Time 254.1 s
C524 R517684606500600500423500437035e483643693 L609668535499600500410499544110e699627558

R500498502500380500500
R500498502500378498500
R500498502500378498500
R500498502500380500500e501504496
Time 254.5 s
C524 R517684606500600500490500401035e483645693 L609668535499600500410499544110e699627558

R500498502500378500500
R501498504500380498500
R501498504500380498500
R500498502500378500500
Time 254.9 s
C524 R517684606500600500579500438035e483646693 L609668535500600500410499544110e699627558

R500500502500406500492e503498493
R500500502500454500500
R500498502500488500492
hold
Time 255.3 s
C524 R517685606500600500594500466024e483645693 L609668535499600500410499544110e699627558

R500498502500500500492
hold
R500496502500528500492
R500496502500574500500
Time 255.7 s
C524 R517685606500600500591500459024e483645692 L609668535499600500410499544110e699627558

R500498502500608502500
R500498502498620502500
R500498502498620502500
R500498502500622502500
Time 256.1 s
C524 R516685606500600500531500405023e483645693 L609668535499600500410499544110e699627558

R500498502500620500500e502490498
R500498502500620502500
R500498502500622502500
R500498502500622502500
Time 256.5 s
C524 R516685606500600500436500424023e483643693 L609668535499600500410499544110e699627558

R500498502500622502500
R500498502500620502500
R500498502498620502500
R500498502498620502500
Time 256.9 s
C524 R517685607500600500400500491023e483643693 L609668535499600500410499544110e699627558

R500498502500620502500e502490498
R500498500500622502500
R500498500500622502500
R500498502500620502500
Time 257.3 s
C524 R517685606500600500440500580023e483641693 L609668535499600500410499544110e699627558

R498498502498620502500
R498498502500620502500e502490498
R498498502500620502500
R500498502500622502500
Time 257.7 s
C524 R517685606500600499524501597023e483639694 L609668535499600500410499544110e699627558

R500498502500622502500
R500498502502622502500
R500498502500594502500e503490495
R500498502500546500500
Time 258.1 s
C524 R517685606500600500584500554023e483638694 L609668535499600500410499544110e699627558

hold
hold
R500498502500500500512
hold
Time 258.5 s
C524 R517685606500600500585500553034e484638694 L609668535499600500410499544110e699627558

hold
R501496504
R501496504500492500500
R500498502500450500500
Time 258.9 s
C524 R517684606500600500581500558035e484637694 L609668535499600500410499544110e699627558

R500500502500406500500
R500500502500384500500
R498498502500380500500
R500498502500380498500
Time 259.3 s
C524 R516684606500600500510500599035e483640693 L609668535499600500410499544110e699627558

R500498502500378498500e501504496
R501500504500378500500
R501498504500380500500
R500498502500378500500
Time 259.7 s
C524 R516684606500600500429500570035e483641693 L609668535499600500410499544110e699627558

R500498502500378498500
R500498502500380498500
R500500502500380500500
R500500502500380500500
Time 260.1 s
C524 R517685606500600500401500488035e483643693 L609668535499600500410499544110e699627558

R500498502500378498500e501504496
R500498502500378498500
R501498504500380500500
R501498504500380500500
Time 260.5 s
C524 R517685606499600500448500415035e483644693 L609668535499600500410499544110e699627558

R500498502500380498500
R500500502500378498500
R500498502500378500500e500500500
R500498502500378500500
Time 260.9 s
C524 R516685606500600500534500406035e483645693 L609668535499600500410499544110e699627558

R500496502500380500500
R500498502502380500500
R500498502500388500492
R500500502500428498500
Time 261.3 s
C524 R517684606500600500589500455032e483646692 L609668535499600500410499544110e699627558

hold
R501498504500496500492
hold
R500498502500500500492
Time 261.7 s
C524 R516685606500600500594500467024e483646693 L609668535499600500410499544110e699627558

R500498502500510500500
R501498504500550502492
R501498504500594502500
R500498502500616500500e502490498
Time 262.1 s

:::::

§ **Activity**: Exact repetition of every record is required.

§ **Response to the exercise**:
Time 254.1 s
C524 R517684606500600500423500437035e483643693 L609668535499600500410499544110e699627558

R500498502500380500500
R500498502500378498500
R500498502500378498500
R500498502500380500500e501504496
Time 254.5 s
C524 R517684606500600500490500401035e483645693 L609668535499600500410499544110e699627558

R500498502500378500500
R501498504500380498500
R501498504500380498500
R500498502500378500500
Time 254.9 s
C524 R517684606500600500579500438035e483646693 L609668535500600500410499544110e699627558

R500500502500406500492e503498493
R500500502500454500500
R500498502500488500492
hold
Time 255.3 s
C524 R517685606500600500594500466024e483645693 L609668535499600500410499544110e699627558

R500498502500500500492
hold
R500496502500528500492
R500496502500574500500
Time 255.7 s
C524 R517685606500600500591500459024e483645692 L609668535499600500410499544110e699627558

R500498502500608502500
R500498502498620502500
R500498502498620502500
R500498502500622502500
Time 256.1 s
C524 R516685606500600500531500405023e483645693 L609668535499600500410499544110e699627558

R500498502500620500500e502490498
R500498502500620502500
R500498502500622502500
R500498502500622502500
Time 256.5 s
C524 R516685606500600500436500424023e483643693 L609668535499600500410499544110e699627558

R500498502500622502500
R500498502500620502500
R500498502498620502500
R500498502498620502500
Time 256.9 s
C524 R517685607500600500400500491023e483643693 L609668535499600500410499544110e699627558

R500498502500620502500e502490498
R500498500500622502500
R500498500500622502500
R500498502500620502500
Time 257.3 s
C524 R517685606500600500440500580023e483641693 L609668535499600500410499544110e699627558

R498498502498620502500
R498498502500620502500e502490498
R498498502500620502500
R500498502500622502500
Time 257.7 s
C524 R517685606500600499524501597023e483639694 L609668535499600500410499544110e699627558

R500498502500622502500
R500498502502622502500
R500498502500594502500e503490495
R500498502500546500500
Time 258.1 s
C524 R517685606500600500584500554023e483638694 L609668535499600500410499544110e699627558

hold
hold
R500498502500500500512
hold
Time 258.5 s
C524 R517685606500600500585500553034e484638694 L609668535499600500410499544110e699627558

hold
R501496504
R501496504500492500500
R500498502500450500500
Time 258.9 s
C524 R517684606500600500581500558035e484637694 L609668535499600500410499544110e699627558

R500500502500406500500
R500500502500384500500
R498498502500380500500
R500498502500380498500
Time 259.3 s
C524 R516684606500600500510500599035e483640693 L609668535499600500410499544110e699627558

R500498502500378498500e501504496
R501500504500378500500
R501498504500380500500
R500498502500378500500
Time 259.7 s
C524 R516684606500600500429500570035e483641693 L609668535499600500410499544110e699627558

R500498502500378498500
R500498502500380498500
R500500502500380500500
R500500502500380500500
Time 260.1 s
C524 R517685606500600500401500488035e483643693 L609668535499600500410499544110e699627558

R500498502500378498500e501504496
R500498502500378498500
R501498504500380500500
R501498504500380500500
Time 260.5 s
C524 R517685606499600500448500415035e483644693 L609668535499600500410499544110e699627558

R500498502500380498500
R500500502500378498500
R500498502500378500500e500500500
R500498502500378500500
Time 260.9 s
C524 R516685606500600500534500406035e483645693 L609668535499600500410499544110e699627558

R500496502500380500500
R500498502502380500500
R500498502500388500492
R500500502500428498500
Time 261.3 s
C524 R517684606500600500589500455032e483646692 L609668535499600500410499544110e699627558

hold
R501498504500496500492
hold
R500498502500500500492
Time 261.7 s
C524 R516685606500600500594500467024e483646693 L609668535499600500410499544110e699627558

R500498502500510500500
R501498504500550502492
R501498504500594502500
R500498502500616500500e502490498
Time 262.1 s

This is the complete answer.